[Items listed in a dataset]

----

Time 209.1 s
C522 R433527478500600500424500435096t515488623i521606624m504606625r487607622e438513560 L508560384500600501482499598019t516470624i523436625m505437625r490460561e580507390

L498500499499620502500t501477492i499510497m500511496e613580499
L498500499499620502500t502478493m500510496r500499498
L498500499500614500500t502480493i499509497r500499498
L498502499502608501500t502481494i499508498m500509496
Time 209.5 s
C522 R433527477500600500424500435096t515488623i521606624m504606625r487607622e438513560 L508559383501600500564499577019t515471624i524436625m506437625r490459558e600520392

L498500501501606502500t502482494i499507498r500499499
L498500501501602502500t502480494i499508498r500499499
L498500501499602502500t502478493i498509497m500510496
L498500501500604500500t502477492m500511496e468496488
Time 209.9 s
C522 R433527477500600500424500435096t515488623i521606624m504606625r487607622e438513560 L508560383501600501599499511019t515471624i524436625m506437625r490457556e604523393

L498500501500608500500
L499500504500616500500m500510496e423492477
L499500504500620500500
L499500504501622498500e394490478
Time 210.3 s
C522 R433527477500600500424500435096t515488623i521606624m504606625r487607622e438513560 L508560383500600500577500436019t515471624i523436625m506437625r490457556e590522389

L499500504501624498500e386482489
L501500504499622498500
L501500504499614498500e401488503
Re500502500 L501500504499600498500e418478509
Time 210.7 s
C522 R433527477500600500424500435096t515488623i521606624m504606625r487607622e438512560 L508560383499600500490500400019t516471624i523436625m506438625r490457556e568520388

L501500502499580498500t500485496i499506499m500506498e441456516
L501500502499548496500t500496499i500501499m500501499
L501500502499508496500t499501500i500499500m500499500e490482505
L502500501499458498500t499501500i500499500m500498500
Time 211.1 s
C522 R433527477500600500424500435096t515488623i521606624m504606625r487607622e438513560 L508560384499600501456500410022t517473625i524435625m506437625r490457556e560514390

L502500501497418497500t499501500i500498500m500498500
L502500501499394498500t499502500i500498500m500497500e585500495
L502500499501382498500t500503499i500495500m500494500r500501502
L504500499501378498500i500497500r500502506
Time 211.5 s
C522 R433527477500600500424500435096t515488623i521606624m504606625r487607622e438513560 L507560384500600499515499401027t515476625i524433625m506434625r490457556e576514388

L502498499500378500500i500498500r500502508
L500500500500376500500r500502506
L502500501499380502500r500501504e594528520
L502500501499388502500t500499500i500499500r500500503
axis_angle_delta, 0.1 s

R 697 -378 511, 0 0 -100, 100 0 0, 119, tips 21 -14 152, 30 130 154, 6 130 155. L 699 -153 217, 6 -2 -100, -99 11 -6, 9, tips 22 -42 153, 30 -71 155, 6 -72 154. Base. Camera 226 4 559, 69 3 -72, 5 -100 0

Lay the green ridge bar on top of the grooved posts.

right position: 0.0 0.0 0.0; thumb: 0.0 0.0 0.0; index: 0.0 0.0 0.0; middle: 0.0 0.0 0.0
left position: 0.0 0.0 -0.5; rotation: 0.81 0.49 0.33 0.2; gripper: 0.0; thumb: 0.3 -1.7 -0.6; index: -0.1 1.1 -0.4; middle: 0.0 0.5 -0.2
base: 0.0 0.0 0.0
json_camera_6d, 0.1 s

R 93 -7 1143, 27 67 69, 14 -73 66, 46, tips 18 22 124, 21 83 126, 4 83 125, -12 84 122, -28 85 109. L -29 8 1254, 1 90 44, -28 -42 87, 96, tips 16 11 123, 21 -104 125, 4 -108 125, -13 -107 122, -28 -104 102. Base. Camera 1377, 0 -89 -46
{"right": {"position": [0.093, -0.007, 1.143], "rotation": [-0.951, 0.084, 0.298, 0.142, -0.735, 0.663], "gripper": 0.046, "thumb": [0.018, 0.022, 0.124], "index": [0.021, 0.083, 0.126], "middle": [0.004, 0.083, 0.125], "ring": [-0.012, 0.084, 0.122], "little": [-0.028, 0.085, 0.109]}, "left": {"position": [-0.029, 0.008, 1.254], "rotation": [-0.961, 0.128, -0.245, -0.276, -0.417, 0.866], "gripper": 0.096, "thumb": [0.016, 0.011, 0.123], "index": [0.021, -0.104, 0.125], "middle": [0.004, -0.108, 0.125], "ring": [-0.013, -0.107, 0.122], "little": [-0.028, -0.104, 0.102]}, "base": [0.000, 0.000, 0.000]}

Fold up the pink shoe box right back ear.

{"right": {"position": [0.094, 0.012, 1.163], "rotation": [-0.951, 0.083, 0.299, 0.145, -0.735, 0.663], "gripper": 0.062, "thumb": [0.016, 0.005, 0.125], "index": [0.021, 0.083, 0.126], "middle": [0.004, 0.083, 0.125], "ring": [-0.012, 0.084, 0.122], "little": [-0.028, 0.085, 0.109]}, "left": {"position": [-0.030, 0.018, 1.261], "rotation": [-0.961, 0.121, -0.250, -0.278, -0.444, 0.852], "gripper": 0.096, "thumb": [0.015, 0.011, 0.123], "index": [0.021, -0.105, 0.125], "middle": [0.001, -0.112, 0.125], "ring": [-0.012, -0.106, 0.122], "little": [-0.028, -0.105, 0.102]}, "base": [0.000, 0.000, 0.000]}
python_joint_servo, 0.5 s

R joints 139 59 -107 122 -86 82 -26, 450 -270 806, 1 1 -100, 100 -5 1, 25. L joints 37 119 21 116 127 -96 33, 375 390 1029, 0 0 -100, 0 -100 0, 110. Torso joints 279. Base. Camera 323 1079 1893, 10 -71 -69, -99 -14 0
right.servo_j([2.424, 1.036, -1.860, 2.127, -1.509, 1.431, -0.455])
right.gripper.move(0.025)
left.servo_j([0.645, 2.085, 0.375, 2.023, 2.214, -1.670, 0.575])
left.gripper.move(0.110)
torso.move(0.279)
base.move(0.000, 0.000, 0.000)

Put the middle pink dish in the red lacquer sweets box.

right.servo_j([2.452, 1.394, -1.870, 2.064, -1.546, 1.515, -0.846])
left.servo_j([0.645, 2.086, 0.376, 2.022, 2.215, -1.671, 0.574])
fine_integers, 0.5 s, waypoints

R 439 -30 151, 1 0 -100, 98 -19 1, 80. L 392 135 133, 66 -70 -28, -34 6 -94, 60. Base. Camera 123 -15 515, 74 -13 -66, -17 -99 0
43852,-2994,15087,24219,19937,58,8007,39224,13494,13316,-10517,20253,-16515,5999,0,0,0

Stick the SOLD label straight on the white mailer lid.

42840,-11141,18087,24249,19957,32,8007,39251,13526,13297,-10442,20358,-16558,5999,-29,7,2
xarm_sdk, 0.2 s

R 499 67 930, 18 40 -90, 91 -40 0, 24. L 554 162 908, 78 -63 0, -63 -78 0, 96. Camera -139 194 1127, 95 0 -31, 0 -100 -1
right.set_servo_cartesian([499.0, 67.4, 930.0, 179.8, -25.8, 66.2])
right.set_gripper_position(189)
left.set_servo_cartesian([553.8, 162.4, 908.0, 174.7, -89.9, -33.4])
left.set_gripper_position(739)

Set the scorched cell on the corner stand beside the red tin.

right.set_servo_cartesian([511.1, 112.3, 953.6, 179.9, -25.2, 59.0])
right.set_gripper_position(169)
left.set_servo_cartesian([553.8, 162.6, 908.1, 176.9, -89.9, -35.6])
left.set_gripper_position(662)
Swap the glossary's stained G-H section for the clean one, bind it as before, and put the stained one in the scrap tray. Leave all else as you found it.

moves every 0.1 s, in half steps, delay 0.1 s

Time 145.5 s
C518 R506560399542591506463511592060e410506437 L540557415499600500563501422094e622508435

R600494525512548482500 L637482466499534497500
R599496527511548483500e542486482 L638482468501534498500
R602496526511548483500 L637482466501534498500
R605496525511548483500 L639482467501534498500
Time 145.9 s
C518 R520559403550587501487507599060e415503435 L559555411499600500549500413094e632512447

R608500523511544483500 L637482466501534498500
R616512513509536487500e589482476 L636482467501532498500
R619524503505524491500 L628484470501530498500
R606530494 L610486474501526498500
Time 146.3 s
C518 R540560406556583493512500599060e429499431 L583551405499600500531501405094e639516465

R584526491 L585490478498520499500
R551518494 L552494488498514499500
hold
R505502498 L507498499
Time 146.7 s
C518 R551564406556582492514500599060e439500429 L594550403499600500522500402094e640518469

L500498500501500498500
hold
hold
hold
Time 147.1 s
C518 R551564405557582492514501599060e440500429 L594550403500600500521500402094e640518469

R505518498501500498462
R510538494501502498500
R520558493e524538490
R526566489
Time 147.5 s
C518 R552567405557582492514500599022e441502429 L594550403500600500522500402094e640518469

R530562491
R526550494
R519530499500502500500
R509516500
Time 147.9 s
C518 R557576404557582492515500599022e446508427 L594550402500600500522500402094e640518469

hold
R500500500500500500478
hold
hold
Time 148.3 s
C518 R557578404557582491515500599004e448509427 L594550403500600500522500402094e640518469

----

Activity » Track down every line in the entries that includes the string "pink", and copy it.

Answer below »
Fold up the pink shoe box right back ear.
Put the middle pink dish in the red lacquer sweets box.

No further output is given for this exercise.